- nie ma mowy, nie dostaniesz źadnego rozwodu. Jesteś moją źona i zostaniesz nią do końca źycia! - słyszalam krzyki dochodzące z kuchni.
- Jak to nie! Sąd napewno będzie przekonany, źe rozwód jest konieczny! - to był głos mamy , klócila się z ojcem jak zwykle zresztą. kochał pić , bary to jego drugi dom.
- Rob, odłuź to. Nie bądz głupi
.- Nie zamierzam ! - Tego bylo za wiele.
Obróciłam się do młodszego brata, ale ani drgnął. Postanowiłam sama złagodzic tą sprawe. Wstałam i poszłam to kuchni. Zdębiałam. Ojciec trzymał nóź w ręce, a mama była cała we łzach.

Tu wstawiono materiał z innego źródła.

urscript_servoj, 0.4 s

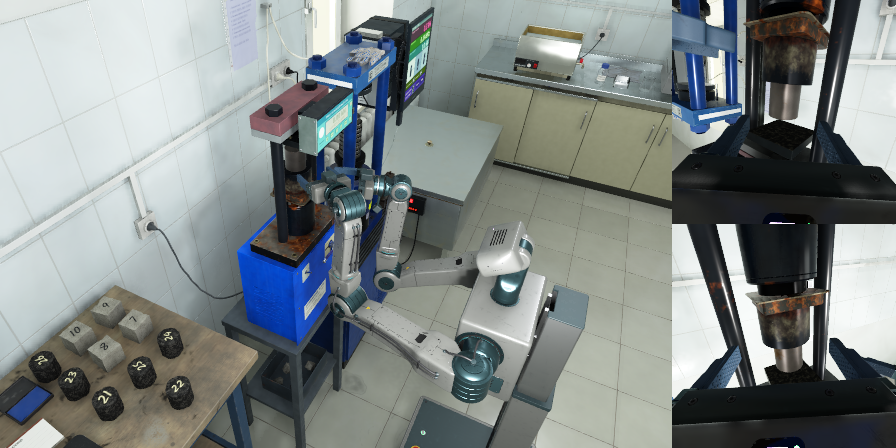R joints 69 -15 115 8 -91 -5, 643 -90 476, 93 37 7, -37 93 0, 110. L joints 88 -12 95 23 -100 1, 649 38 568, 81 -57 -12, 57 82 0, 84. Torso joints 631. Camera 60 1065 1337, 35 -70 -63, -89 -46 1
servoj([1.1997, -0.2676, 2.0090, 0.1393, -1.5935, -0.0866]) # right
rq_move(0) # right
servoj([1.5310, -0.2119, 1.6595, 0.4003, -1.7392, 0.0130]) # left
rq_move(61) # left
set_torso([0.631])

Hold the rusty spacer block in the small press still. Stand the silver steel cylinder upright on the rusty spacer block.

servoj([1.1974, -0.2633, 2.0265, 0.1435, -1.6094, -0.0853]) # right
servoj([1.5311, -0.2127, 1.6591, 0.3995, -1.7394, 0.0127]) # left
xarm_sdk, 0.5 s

- Tatuśiu, nie mogę zasnąc. Połoźysz sie ze mną? - nic innego do głowy mi nie wpadło, musiałam szybko coś wymyślec.
- tak perełko. Choćmy. - Mama spojrzałam mi w oczy , widziałam w nich podziękowania za uratowanie. Połozyłam sie z tata, czekałam az zaśnie. Od zawsze wiedziałam, źe jestem jego oczkiem w głowie. To był jedyny sposób, na uratowanie mojej mamy. Zasnął.